To investigate the interaction of the presequence of the precursor of yeast cytochrome C oxidase subunit IV (COX IV) with phospholipid membranes, a series of single- and double-cysteine-substituted peptide variants derived from the 25-residue NH2-terminal presequence has been synthesized and modified with nitroxide spin labels. The immersion depth, orientation, and secondary structure of the peptide in the POPC bilayer containing 10 mol % POPG were determined using electron paramagnetic resonance (EPR) spectroscopy.

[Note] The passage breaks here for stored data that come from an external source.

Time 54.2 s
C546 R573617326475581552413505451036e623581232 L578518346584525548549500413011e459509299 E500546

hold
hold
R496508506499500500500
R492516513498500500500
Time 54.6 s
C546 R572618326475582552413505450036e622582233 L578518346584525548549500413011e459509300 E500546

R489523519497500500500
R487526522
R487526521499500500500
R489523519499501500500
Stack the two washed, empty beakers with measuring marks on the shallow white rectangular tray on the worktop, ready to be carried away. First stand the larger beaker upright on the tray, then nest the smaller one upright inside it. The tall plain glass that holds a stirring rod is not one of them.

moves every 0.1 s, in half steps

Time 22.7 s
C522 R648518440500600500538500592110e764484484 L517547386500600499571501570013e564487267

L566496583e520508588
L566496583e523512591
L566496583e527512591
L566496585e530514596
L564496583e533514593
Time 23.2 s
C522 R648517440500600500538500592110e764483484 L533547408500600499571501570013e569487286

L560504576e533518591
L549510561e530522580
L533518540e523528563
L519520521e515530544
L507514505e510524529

EPR saturation analysis of singly labeled variants reveals that the nitroxides attached to the NH2-terminal region of the peptide insert into the acyl chain region of the bilayer, approximately 13 A deep from the membrane surface. EPR line shape analysis of doubly labeled variants indicates that the peptide predominantly exists as an extended conformation, with little secondary structure. The experimental results, together with the energetic consideration of peptide-bilayer interactions, suggest that the presequence is located near the interface between the head group region and the acyl chain region, such that the hydrophobic side chains are solvated by the acyl chains and the charged side chains extended toward the polar environment at the bilayer surface.